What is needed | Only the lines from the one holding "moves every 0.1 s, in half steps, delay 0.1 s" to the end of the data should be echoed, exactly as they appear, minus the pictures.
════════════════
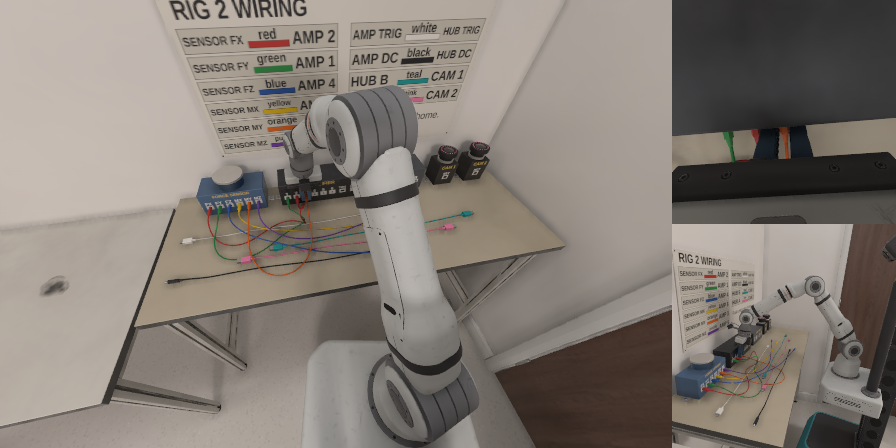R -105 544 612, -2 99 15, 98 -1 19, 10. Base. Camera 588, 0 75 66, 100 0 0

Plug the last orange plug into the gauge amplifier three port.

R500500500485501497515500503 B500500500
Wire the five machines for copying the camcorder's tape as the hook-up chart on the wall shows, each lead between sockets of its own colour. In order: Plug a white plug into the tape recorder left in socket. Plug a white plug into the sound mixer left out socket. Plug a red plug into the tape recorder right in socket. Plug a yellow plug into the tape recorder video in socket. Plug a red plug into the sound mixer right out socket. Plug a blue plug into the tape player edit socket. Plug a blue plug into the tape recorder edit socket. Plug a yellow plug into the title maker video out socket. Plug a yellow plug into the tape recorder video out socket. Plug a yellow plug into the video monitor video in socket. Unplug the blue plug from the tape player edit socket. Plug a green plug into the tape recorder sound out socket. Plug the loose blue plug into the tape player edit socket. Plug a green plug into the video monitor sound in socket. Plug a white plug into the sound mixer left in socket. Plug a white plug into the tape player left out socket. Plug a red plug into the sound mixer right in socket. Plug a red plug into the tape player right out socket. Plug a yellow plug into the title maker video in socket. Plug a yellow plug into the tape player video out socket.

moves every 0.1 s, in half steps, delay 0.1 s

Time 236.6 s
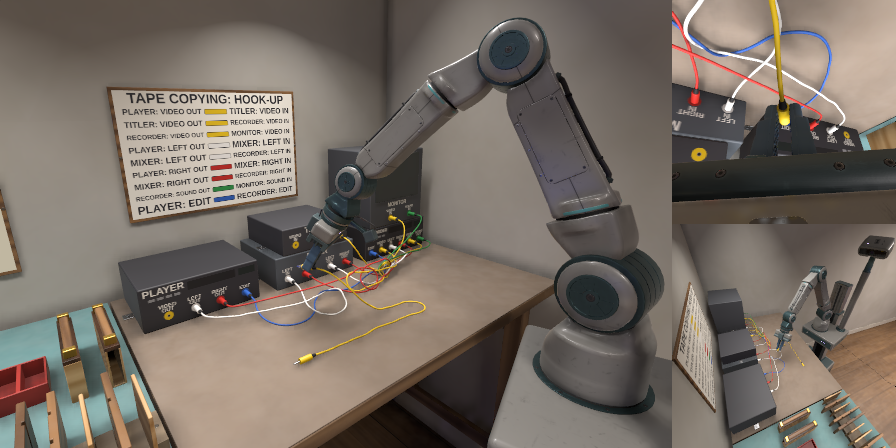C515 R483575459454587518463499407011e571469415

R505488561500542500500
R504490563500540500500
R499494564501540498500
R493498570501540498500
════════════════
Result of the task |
moves every 0.1 s, in half steps, delay 0.1 s

Time 236.6 s
C515 R483575459454587518463499407011e571469415

R505488561500542500500
R504490563500540500500
R499494564501540498500
R493498570501540498500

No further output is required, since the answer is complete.